In this scenario the contribution $\mathbf{y}_s^{\ell_1}$ might get carried to feature $t$ at layer $\ell_3$ in five possible ways:

attention head at pos 3 reads from pos 1 then residual step
attention head at pos 3 reads from pos 1 then self attends
residual step then attention head at pos 3 reads from pos 1
self attention then attention head at pos 3 reads from pos 1
attention head at pos 2 reads from pos 1 then attention head at pos 3 reads from pos 2

The application of the same step-by-step transformation, for each tox examples, in a scenario in which the replacement model is built from CLT, instead of PLT, is left as an exercise to the reader.

Why CLTs and not PLTs?

After we analyzed both CLT and PLT-based architecture, a natural follow-up question is why they came up with CLT as an improvement version of the original PLT-based approach to compute attribution graphs?

Let's first highlight a core limitation of PLT-based architecture: feature duplication.

MLPs often read a concept from the residual stream and write the exact same concept back into the residual stream to carry it forward to later layers, effectively amplifying the concept.
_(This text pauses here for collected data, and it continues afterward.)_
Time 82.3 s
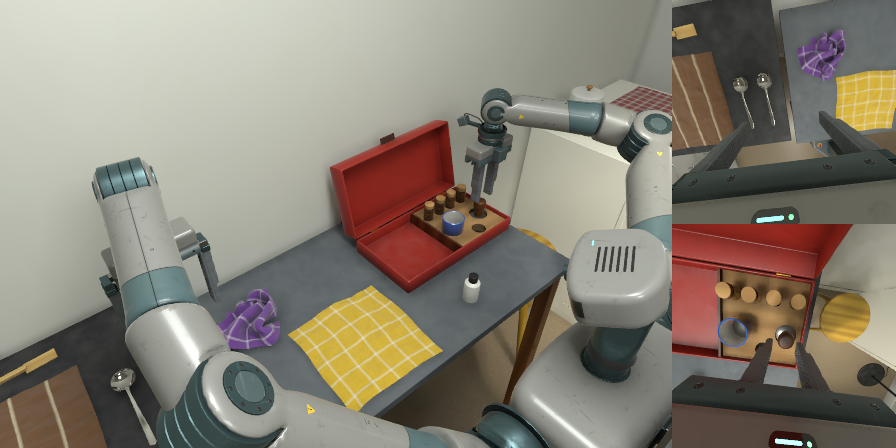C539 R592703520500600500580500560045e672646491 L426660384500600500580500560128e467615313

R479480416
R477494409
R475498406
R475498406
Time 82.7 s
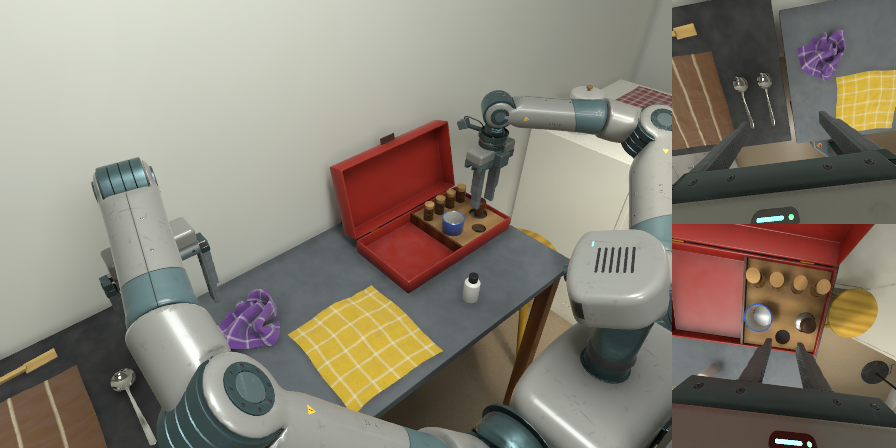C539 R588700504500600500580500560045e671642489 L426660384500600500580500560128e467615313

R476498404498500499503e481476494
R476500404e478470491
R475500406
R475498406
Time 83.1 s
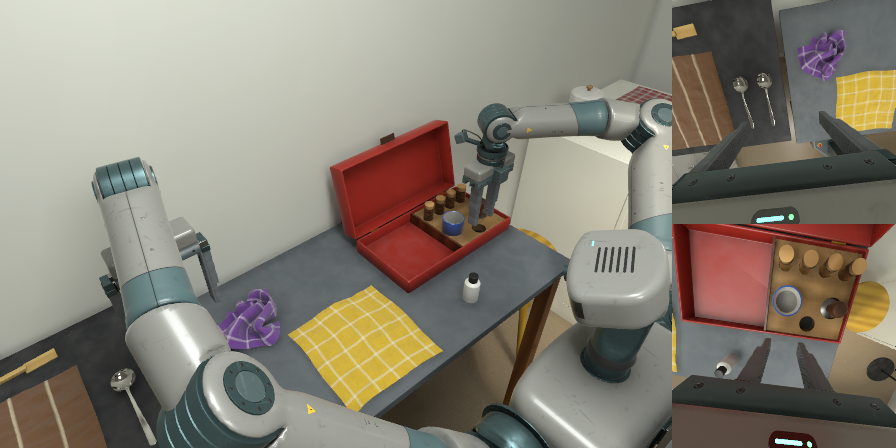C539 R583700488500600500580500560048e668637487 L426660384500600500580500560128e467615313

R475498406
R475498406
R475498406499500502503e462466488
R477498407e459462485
Given that the training of PLT happens independently at each individual MLP layer and that the training goal is to reconstruct the output of the MLP only at that specific layer, the consequence is that a similar feature gets mapped across many successive MLP layers.

When it comes to drawing attribution edges across features, this can be problematic. As observed by the paper authors, PLT might cause highly redundant causal chains. For example, a feature for "Copenhagen" at Layer 1 will activate a "Copenhagen" feature at Layer 2, which activates "Copenhagen" at Layer 3, continuing in a path of length 7 or more.
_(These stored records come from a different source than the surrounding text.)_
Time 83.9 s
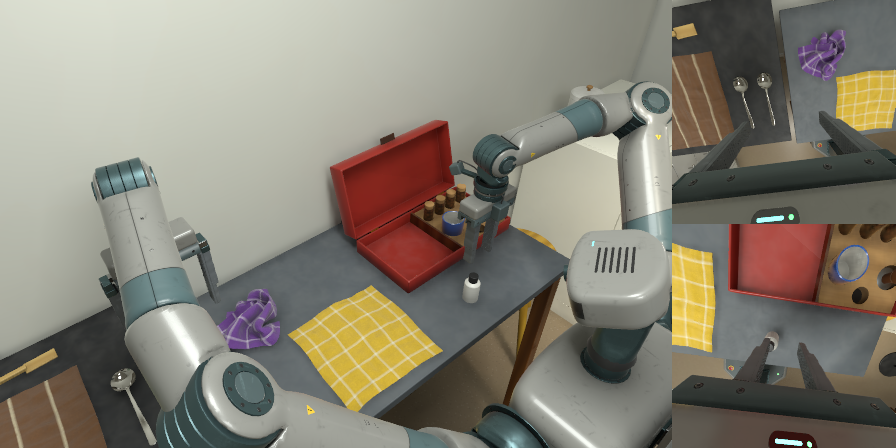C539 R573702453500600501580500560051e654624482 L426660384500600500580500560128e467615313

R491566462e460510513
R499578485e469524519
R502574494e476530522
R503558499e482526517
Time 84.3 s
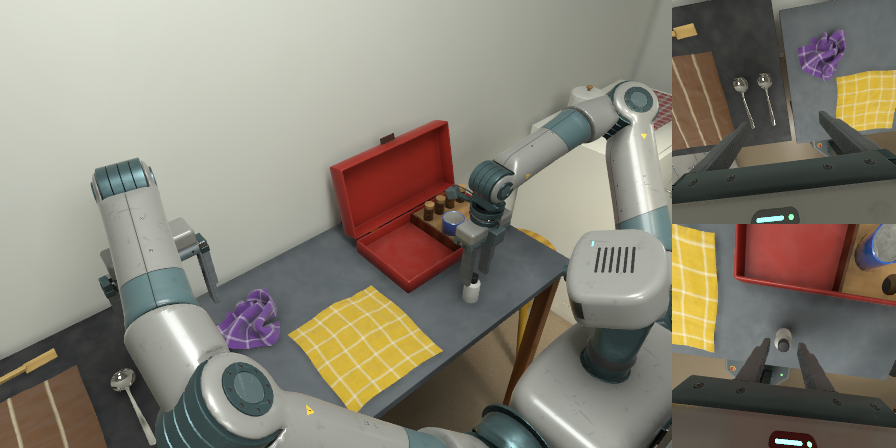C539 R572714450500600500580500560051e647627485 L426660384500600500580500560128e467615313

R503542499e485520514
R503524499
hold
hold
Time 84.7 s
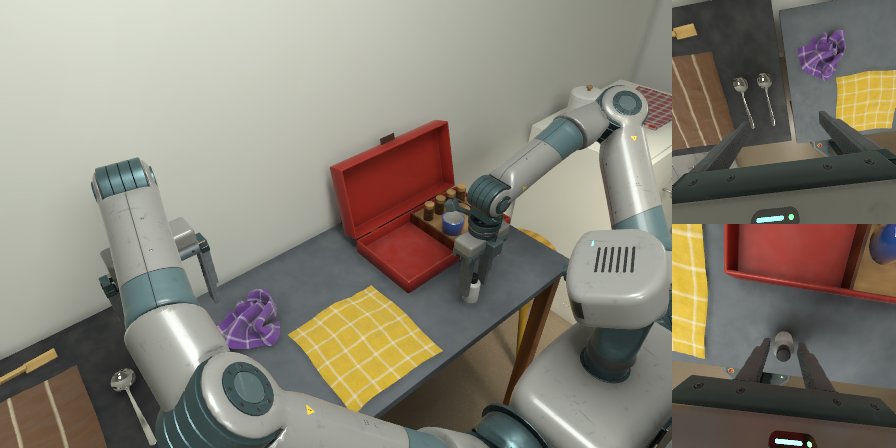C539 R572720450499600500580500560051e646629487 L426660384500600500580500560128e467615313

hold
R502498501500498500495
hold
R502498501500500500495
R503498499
Screenshot 2026-06-03 at 13.22.44

CLT fixes that. Given that the attempted reconstruction of the MLP output at layer $\ell$ is jointly computed by features from layer $\ell$ and all previous layers ($\ell'$), feature extracted at earlier layers can directly contribute to the reconstruction of MLP outputs in all subsequent layers, somehow merging all at once the feature effect that, in the PLT case, was decomposed across various subsequent layers.